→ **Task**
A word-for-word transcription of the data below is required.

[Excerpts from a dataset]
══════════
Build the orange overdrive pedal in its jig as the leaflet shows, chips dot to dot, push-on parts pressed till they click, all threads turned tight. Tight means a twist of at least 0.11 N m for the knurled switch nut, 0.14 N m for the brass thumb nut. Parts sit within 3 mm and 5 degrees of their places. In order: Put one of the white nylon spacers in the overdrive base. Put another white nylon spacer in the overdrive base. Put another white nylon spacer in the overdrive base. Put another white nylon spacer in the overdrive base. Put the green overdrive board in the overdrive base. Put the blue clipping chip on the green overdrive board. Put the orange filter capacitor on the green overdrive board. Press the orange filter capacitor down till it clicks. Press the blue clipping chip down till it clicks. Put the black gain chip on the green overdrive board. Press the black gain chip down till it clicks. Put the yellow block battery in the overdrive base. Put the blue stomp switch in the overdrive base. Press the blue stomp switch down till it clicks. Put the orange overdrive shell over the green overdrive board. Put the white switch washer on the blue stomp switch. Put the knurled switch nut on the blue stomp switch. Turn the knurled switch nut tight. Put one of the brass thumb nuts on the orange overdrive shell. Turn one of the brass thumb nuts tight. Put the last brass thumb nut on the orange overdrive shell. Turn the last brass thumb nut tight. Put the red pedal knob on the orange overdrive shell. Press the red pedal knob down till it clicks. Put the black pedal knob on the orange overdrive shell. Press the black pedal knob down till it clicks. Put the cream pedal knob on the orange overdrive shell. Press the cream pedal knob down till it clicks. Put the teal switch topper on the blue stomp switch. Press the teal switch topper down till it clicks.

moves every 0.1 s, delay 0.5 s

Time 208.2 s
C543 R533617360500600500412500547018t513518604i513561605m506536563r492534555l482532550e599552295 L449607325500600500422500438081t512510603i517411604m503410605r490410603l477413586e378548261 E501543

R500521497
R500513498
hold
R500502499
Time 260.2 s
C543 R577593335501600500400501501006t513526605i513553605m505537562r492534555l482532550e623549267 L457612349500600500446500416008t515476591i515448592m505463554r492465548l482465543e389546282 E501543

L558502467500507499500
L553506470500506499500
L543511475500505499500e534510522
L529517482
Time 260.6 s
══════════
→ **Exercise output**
Build the orange overdrive pedal in its jig as the leaflet shows, chips dot to dot, push-on parts pressed till they click, all threads turned tight. Tight means a twist of at least 0.11 N m for the knurled switch nut, 0.14 N m for the brass thumb nut. Parts sit within 3 mm and 5 degrees of their places. In order: Put one of the white nylon spacers in the overdrive base. Put another white nylon spacer in the overdrive base. Put another white nylon spacer in the overdrive base. Put another white nylon spacer in the overdrive base. Put the green overdrive board in the overdrive base. Put the blue clipping chip on the green overdrive board. Put the orange filter capacitor on the green overdrive board. Press the orange filter capacitor down till it clicks. Press the blue clipping chip down till it clicks. Put the black gain chip on the green overdrive board. Press the black gain chip down till it clicks. Put the yellow block battery in the overdrive base. Put the blue stomp switch in the overdrive base. Press the blue stomp switch down till it clicks. Put the orange overdrive shell over the green overdrive board. Put the white switch washer on the blue stomp switch. Put the knurled switch nut on the blue stomp switch. Turn the knurled switch nut tight. Put one of the brass thumb nuts on the orange overdrive shell. Turn one of the brass thumb nuts tight. Put the last brass thumb nut on the orange overdrive shell. Turn the last brass thumb nut tight. Put the red pedal knob on the orange overdrive shell. Press the red pedal knob down till it clicks. Put the black pedal knob on the orange overdrive shell. Press the black pedal knob down till it clicks. Put the cream pedal knob on the orange overdrive shell. Press the cream pedal knob down till it clicks. Put the teal switch topper on the blue stomp switch. Press the teal switch topper down till it clicks.

moves every 0.1 s, delay 0.5 s

Time 208.2 s
C543 R533617360500600500412500547018t513518604i513561605m506536563r492534555l482532550e599552295 L449607325500600500422500438081t512510603i517411604m503410605r490410603l477413586e378548261 E501543

R500521497
R500513498
hold
R500502499
Time 260.2 s
C543 R577593335501600500400501501006t513526605i513553605m505537562r492534555l482532550e623549267 L457612349500600500446500416008t515476591i515448592m505463554r492465548l482465543e389546282 E501543

L558502467500507499500
L553506470500506499500
L543511475500505499500e534510522
L529517482
Time 260.6 s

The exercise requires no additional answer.